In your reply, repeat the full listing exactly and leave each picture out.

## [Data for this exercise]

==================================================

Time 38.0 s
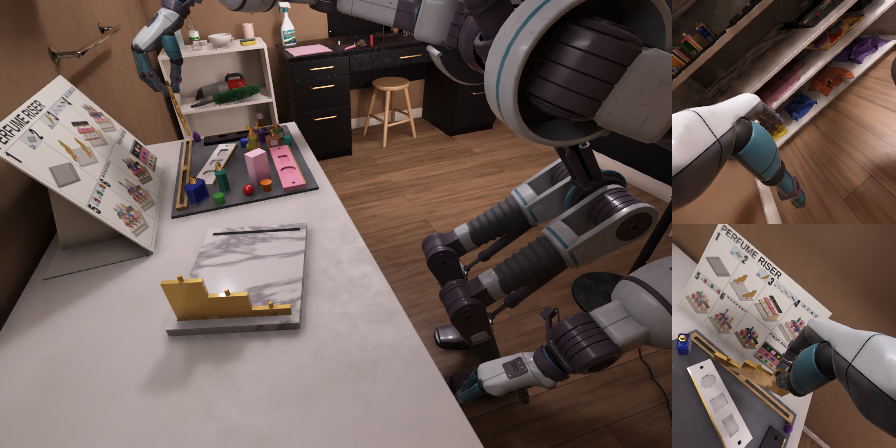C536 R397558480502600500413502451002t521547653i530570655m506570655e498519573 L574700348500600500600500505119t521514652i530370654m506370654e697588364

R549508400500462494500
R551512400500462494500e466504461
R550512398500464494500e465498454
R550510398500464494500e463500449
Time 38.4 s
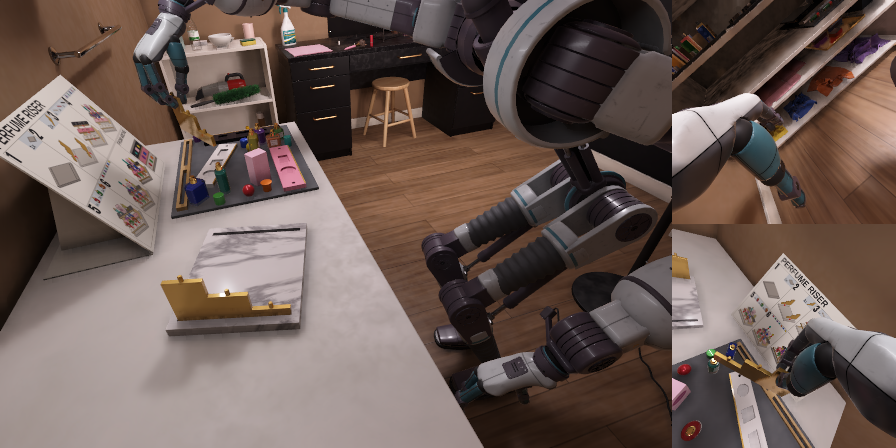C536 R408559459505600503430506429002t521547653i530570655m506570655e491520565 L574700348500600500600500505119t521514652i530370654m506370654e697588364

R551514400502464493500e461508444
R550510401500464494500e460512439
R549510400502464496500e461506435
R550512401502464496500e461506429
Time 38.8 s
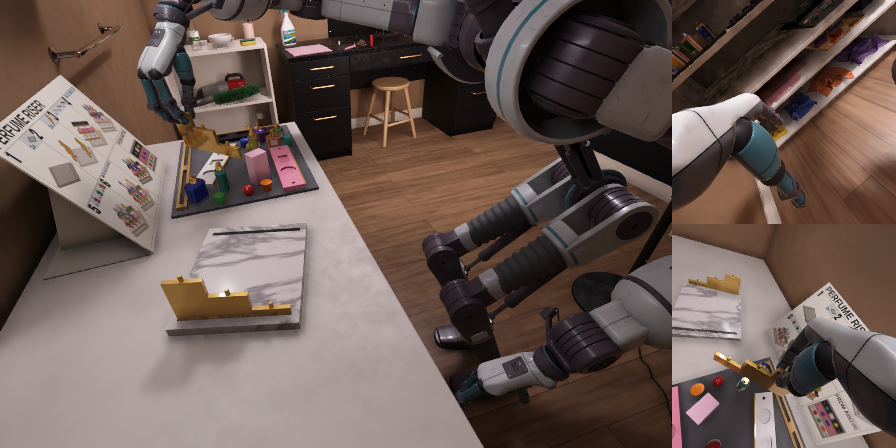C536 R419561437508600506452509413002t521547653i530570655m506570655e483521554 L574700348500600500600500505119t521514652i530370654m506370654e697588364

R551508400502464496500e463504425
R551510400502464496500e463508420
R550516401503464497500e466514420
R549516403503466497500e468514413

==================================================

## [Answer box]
Time 38.0 s
C536 R397558480502600500413502451002t521547653i530570655m506570655e498519573 L574700348500600500600500505119t521514652i530370654m506370654e697588364

R549508400500462494500
R551512400500462494500e466504461
R550512398500464494500e465498454
R550510398500464494500e463500449
Time 38.4 s
C536 R408559459505600503430506429002t521547653i530570655m506570655e491520565 L574700348500600500600500505119t521514652i530370654m506370654e697588364

R551514400502464493500e461508444
R550510401500464494500e460512439
R549510400502464496500e461506435
R550512401502464496500e461506429
Time 38.8 s
C536 R419561437508600506452509413002t521547653i530570655m506570655e483521554 L574700348500600500600500505119t521514652i530370654m506370654e697588364

R551508400502464496500e463504425
R551510400502464496500e463508420
R550516401503464497500e466514420
R549516403503466497500e468514413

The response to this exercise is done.